4 - RM, entraste em confusão das brabas! rsrsrs De educação em casa sei apenas que a gente procura não copiar os erros dos pais, mas inventa uns erros novos, a capacidade humana de errar é impressionante! rsrs
E de educação na escola sei apenas que as crianças podem ser muito felizes no jardim, gostar da primeira metade do ciclo fundamental, mas vão ficando infelizes na segunda metade e chegam a cair em depressão por causa do ensino médio... Só recuperam alguma alegria na universidade. Vou lá dar pitaco, claro, aguardo os posts.
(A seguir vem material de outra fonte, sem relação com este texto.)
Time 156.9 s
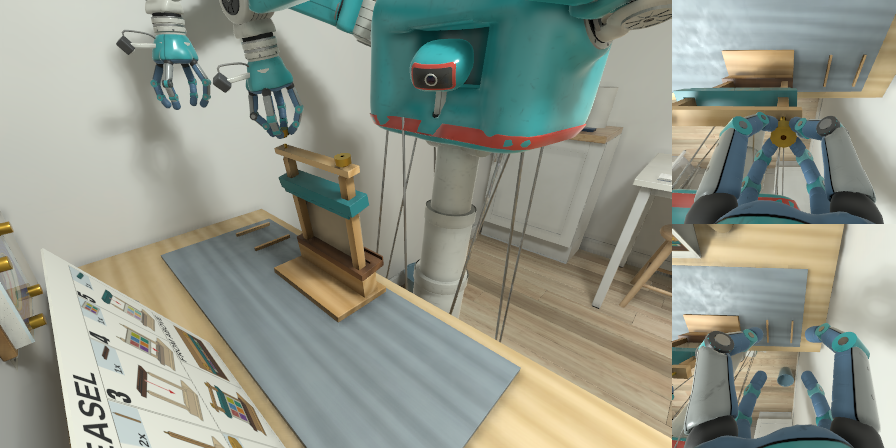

5 - Leitora! Ainda bem que és assídua! Vai chegando dezembro e vamos ficando nostálgicos, né? rsrsrs
Sabe o que faço aqui em casa na noite do dia 24, há mais de 20 anos? Faço o "Natal dos Desgarrados", junto parentes e amigos que não têm ceia marcada, ou família longe, o que for. Sem troca de presentes ou coisa parecida, nos reunimos para um jantar com frutos do mar ou experiências culinárias, vale qualquer coisa que seja genial que não lembre peru! rsrsrs Experimente!

Beijos a todos!!

Marcos Rocha disse...

Oi, LG:

Tô chegando atrasado, porque estava viajando pra sua/nossa terrinha que vai muito bem, obrigado!

Também gostei do post, embora nunca tenha visto "Os Waltons". Mas participo de uma família numerosa que, com o tempo, está diminuindo de tamanho.

E já fiz parte de uma família paulista de origem italiana, em tudo semelhante à que você descreveu.

Acho que o conceito de família ideal é exatamente esse: agrupamento de pessoas que tenham laços de sangue (ou não), mas com muito afeto e muita solidariedade uns para com os outros, apoio mútuo nos bons e maus momentos sem exigir nada em troca, enfim, laços fortes de amizade e de fraternidade.

Infelizmente, como seu post constata, está cada vez mais difícil encontrar famílias com essas características.